Resolution 978 (Footnote 3) of 27 February 1995 calls on UN member states to arrest and detain suspects on their territory and the Tribunal is mandated to take precedence over national courts, which has led to accusations by Rwanda of invasion of its national sovereignty. The Rwandan government has also criticised the Tribunal for not making its own indictments, alleging these have been carried out at the request of other countries. A statement by Avocats Sans Frontieres called for extending the ICTR mandate to include the possibility of ruling on claims for damages sought by genocide victims. The statement voiced concern that the mandate was restricted to judging the events which actually took place and not the widely-supported theory that the genocide had been planned long before the massacres occurred.

The thirst for vengeance in Rwanda is understandable, as is the feeling of frustration that those considered to be the main inciters of the massacres will never die for their crimes. It will be difficult for genocide survivors to reconcile this with statements that impunity must be eradicated, when they feel that at the very worst these "big fish" will get life imprisonment. Because of this, upholding the credibility of the ICTR to those most involved - the Rwandans - will be very difficult. As the trial of the first defendant Jean-Paul Akayesu, the former mayor of Taba commune in Gitarama prefecture, resumed on 9 January this year, Rwanda had already convicted two people to death. The Akayesu trial is expected to last some eight weeks during which 31 witnesses, who can be cross-examined, are set to give evidence.

With the appearance of witnesses for the first time in Arusha, the importance of security has increased several-fold. To this effect, a witness protection unit has been established within the ICTR charged with upholding the security measures agreed by the court. These include using pseudonyms when referring to witnesses to conceal their identity, forbidding the filming, sketching or photographing of witnesses while on the premises of the ICTR and excluding any identifying data from public court records. The issue of protecting witnesses is very sensitive and ICTR officials are not keen to elaborate on the measures.

A growing number of attacks and murders in Taba commune as the date of the Akayesu trial approached, illustrates the crucial need for witness protection. According to the local authorities, in one murder incident, the victim, a shopkeeper, had given testimony to local judicial officials and the ICTR. Other potential witnesses have been intimidated to the point that they are no longer willing to give evidence.

A major concern now is that the mass return of refugees from Tanzania and Zaire, including ex-FAR/Interahamwe infiltrators and genocide suspects, may undermine attempts to redress the legal system. In 1996, an estimated 227 genocide survivors were killed, most of them in the volatile western prefectures bordering Zaire. Human rights monitors found that most of those responsible for the killings were ex-FAR/Interahamwe or other insurgents opposed to the government. Following the November-December arrival of over a million refugees from Zaire and Tanzania, HRFOR received reports that returnees were implicated in such attacks. Rwanda's emergent legal process could be thrown into jeopardy if killings of genocide survivors spiral out of control.
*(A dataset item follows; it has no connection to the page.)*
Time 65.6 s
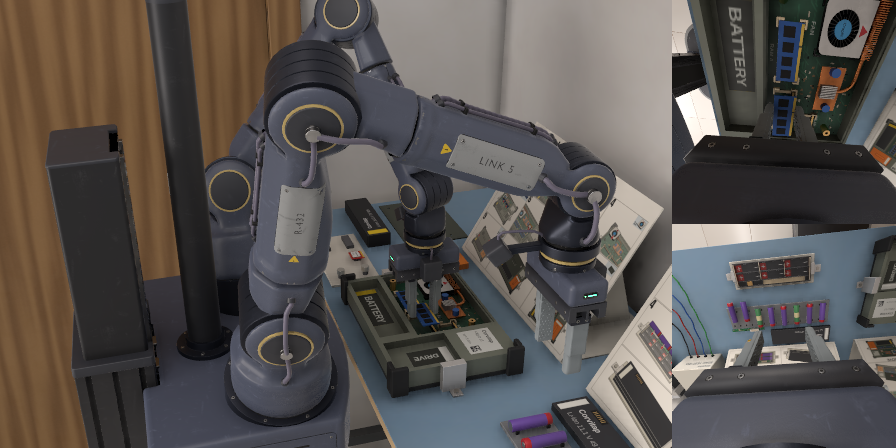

Rwanda recognises, however, that it cannot continue throwing people into jail withourb trial. Since the mass return there has been an inevitable increase in arrests: 5,000 according to the Rwandan government, 7,000 according to HRFOR. Many people have turned themselves in for their own protection. Additionally, a large number of arrests were arbitrarily carried out when returnees arrived in their communes, HRFOR said. Prison conditions have been described as appalling and HRFOR says it has noticed a deterioration in the ill-treatment of detainees. While also expressing outrage over the extra-judicial executions of four genocide suspects by members of the RPA in December, HRFOR has welcomed the trial of an RPA officer implicated in the April 1995 Kibeho camp killings, as a step in the right direction for Rwandan justice. Lt.Col Fred Ibingira, who commanded troops sent in to close the camp, was found guilty of failing to protect the lives of civilians. The Military Court sentenced him to 18 month's imprisonment but given the time spent in pre-trial custody he was considered to have served his term.
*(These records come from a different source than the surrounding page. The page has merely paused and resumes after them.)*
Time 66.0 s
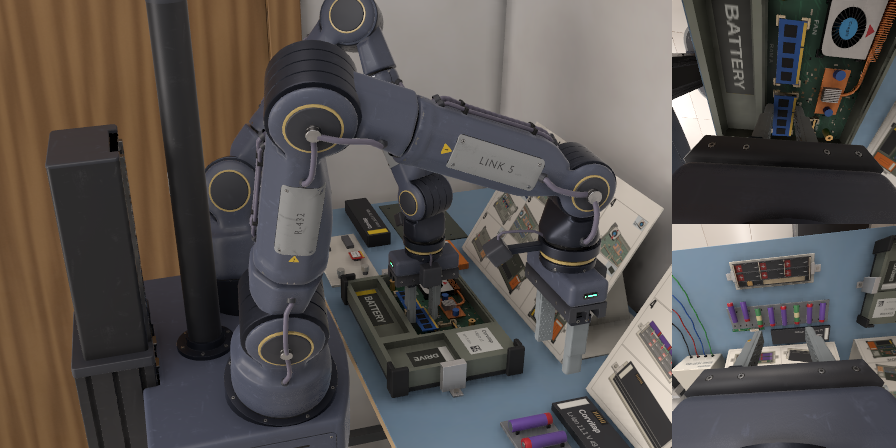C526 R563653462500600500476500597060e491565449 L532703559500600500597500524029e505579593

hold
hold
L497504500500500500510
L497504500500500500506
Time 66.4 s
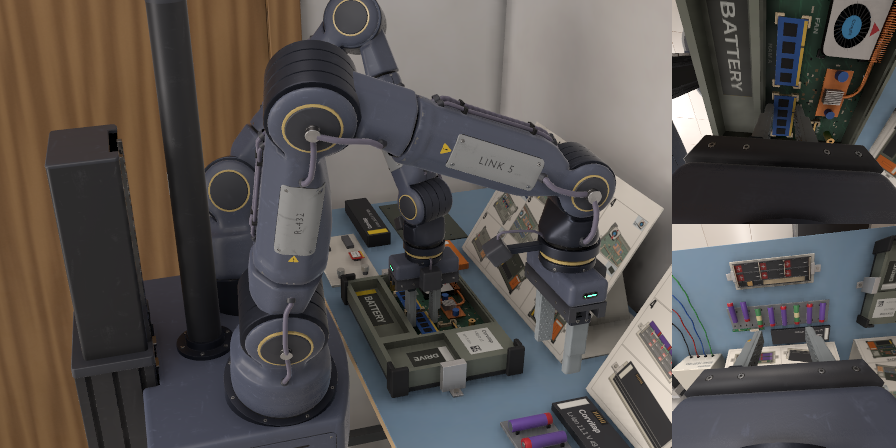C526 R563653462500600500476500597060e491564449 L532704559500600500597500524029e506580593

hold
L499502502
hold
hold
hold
The elimination of impunity is essential to ensure that the cycle of genocide is broken in Rwanda. National reconciliation will only be brought about when justice is seen to be done. In this context, the ongoing trials in Arusha and Rwanda must be supported. Rwanda has to find a balance between satisfying the demands of its people for speedy justice and demonstrating fair procedures to the outside world. The ICTR must not be allowed to procrastinate.
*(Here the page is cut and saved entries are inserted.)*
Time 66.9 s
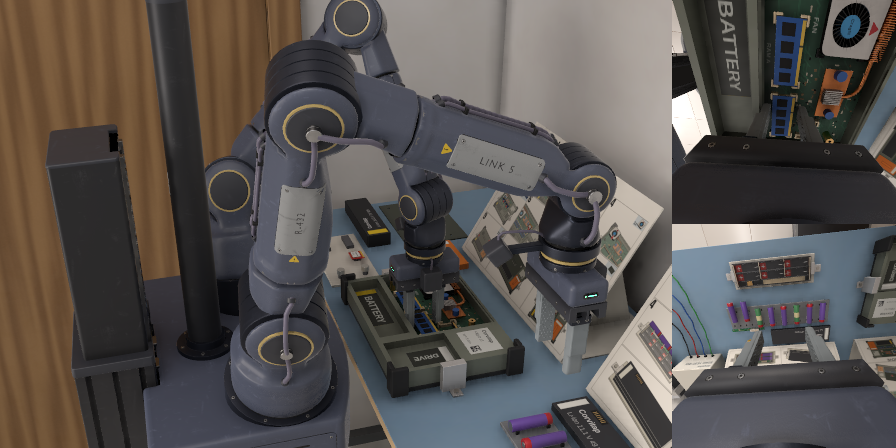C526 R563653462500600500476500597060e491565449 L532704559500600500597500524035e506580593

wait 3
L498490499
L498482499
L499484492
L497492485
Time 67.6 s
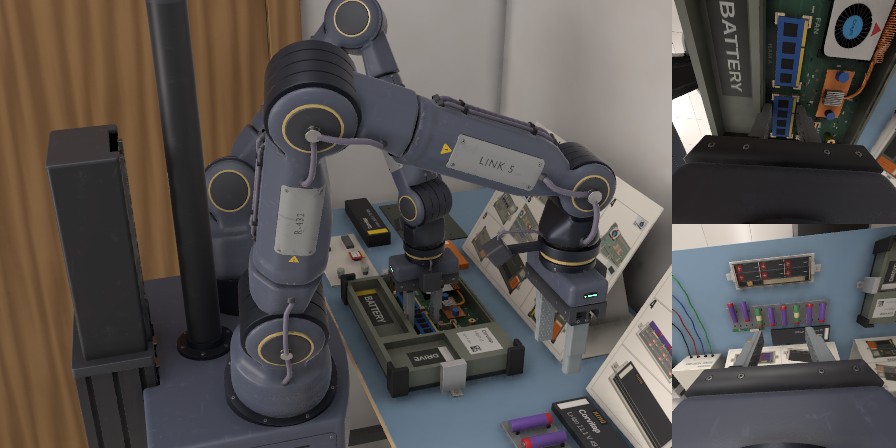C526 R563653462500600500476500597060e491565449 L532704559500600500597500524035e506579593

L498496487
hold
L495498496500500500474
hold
While doubting that the main architects of the genocide feel any remorse for their actions, many Tutsis accept that they have to live side by side with their Hutu neighbours again, despite feelings of suspicion and mistrust. The tentative steps towards national reconciliation and rehabilitation must be respected and sensitively handled. Also, how long will it take for Rwandans to feel vindicated while many of the truly "big fish" are still at large, escaping justice? The Rwandan genocide was one of the worst instances of crimes against humanity this century and the international community has a duty in helping bring the perpetrators to justice and maintaining assistance and observation of the trials, whose success is vital if peace and stability is ever to return to the Great Lakes region.

Footnotes:

1. The Organic Law of 30 August 1996 was promulgated to close the gap in Rwandan legislation which had no specific provision for punishing genocide and crimes against humanity. The law is limited to events that occurred between 1 October 1990 and 31 December 1994. People accused of genocide are classified according to four categories: Category 1 is sub- divided into four groups comprising a) the planners, organisers, instigators, supervisors and leaders of genocide or a crime against humanity b) people in positions of authority at national, prefectural, communal, sector or cellule level, or in a political party, the army, religious organisations or in a militia who perpetrated or fostered such crimes c) notorious murderers who by virtue of the zeal or excessive malice with which they committed atrocities, distinguished themselves in their areas of residence or wherever they passed d) persons who committed acts of sexual torture. Category 2 is made up of persons whose criminal acts or whose acts of criminal participation place them among perpetrators, conspirators or accomplices of intentional homicide or serious assault against person, causing his/her death. Category 3 is classified as people whose criminal acts or acts of criminal participation make them guilty of other serious assaults against the person. Category 4 comprises people who committed offences against property.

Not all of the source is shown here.